Adams too suffered a misfortune, becoming the first President to serve only one term, thanks to Jefferson who defeated him in his bid for a second term in a campaign that would rival the last two that we have seen in our day for the calumny practiced.
So both men were working hard in their last years to set the record straight and show that they were on a par with Washington, Hamilton, Madison, and Monroe. And in that struggle it was as essential then, as it is now, to appear to be Christian. Thus, though neither man could honestly profess to believe the Biblical record of Jesus’ life, they clung to a Jesus of their own making. Or more accurately, they held the orthodox Jesus at arm’s length, unwilling to be contaminated by what they saw as intellectually unworthy claims about his divinity and his miracle-laden journey on earth, still needing him, though, as a part of the resume that would gain them access to the Patriot’s Hall of Fame.
There is a great desire on the part of conservative Christians (who are, in our day, predominantly Republican in their politics) to make of our founding fathers orthodox Christian men. Some were. But most were not, and there is good reason (good evidence) to show that none of the major players held orthodox Christian beliefs, especially if orthodoxy is to be defined in terms acceptable to current Evangelical Christians. Still nearly all of them, as far as I know, believed in a Supreme Being, the creator of heaven and earth. They were, and both Jefferson and Adams called themselves, Deists. But they also coveted the designation “Christian.” It was as important to their electability and their later reputation as it is for politicians today to be known as Christian.
But our founders purposely wrote into the Constitution a clause protecting the right of any citizen to seek public office regardless of their religious beliefs or lack thereof. In Article VI, Paragraph 3 they declared:
"The Senators and Representatives before mentioned, and the Members of the several State Legislatures, and all executive and judicial Officers, both of the United States and of the several States, shall be bound by Oath or Affirmation, to support this Constitution; but no religious test shall ever be required as a qualification to any office or public trust under the United States." (Bolding added to identify the pertinent section.)
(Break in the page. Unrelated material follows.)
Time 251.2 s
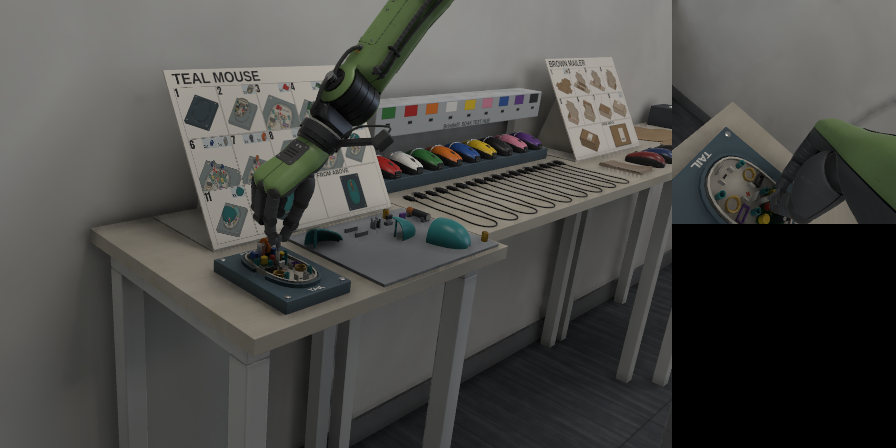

It is impossible to know whether a candidate for public office is a Christian, or Hindu, or Buddhist, or Atheist. They may make profession of such beliefs but be as Adams and Jefferson were, holding their religion with great reservations, or as may have been the case with others, simply not believing it at all.
So, my point, long in arriving, is that we need to select our public servants on their merits as best we can know them and let them be free to exercise their belief, if they have one, sincerely without prejudicing their “right” to serve their community or nation. We should not force anyone to endorse a belief, or appear to endorse one, with which their conscience is at odds; they should not have to hold Jesus, or any other religious leader, at arm’s length.